Land continues to have currency at both regional and global levels. Generally, access to more significant areas of land enhances the income and welfare of households. According to the presented idealised trajectory of welfare following resettlement in Zimbabwe (see Figure 1 below), welfare levels initially declined as households experienced a period of stress and adjustments. Unfortunately, not all families recovered from such a decline. Once adjustment occurred, the welfare levels increased until the target level of benefits for access to land was reached. However, the per capita benefit would begin to decline if the number of household members naturally increased. The larger economy proved not to be dynamic enough, and people were not absorbed in an economy that was not directly dependent on agriculture. As a result, households remained solely reliant on the land.

Aspects such as asset accumulation, quality of housing, cattle ownership, and household consumption were studied. Findings indicated that access to land enhanced the household income and welfare of resettled households. In addition, families used revenues from crop and livestock sales to improve their welfare.


According to the findings of research conducted in 2016, households that had been resettled on medium-sized farms (A2 farms) enjoyed greater welfare than households resettled on smaller farms (A1 farms), while communal farmers (the control group) continued to enjoy minor welfare. Asset accumulation was investigated. It was found that 40.6% of participants on A2 farms (medium farms) owned tractors, while only 12.1% on A1 farms (small farms) owned tractors. None of the participating communal farmers owned a tractor. It was also found that 90.6% of participants on A2 farms and 30.3% on A1 farms owned cars, while none of the communal farmers owned a car.

42.5% of the communal participants still lived in pole and dagha houses. The corresponding percentages among participants on A1 and A2 farms were 18.2% and 0%, respectively. Statistics indicated that the diets of A2 and A1 households had improved significantly. However, a more significant number of participating households in the control group experienced food shortages, indicating poverty.
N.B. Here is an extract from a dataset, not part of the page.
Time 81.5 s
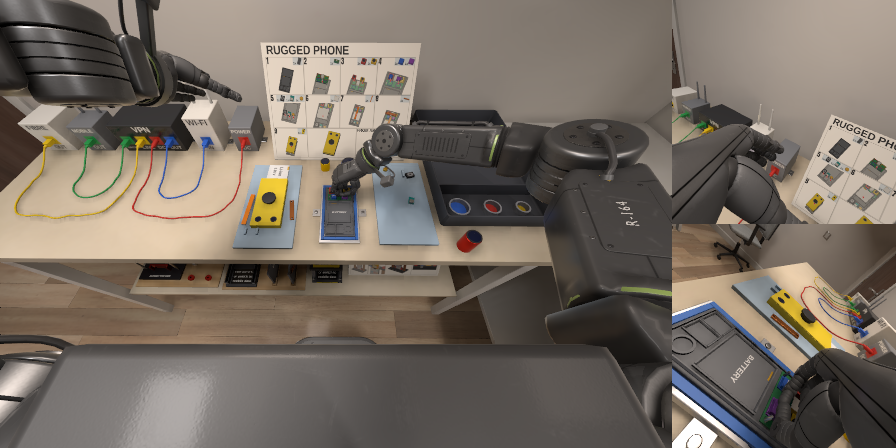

In conclusion, Tekwa said that land reform remained a better social policy (welfare) intervention than either food or cash transfers, particularly where land distribution still favoured particular social groups to the exclusion of others. Indications were that access to land without agrarian support had a negative effect on the shape of the curve, which tracked the growth of welfare. Government interventions would also be needed to improve the welfare of people through policies and intervention in the economy. Access to land enhanced the welfare of resettled land-beneficiary households. However, non-land beneficiary households in communal areas did not enjoy the same level of welfare as land-beneficiary households.

A new research project undertaken under the auspices of the SARChI Chair is entitled the Social Policy Dimensions of Land and Agrarian Reform in International Perspective. This project will continue to track the welfare progression of land reform beneficiaries to determine whether land and agrarian reform should be used as a social policy instrument, particularly in development contexts.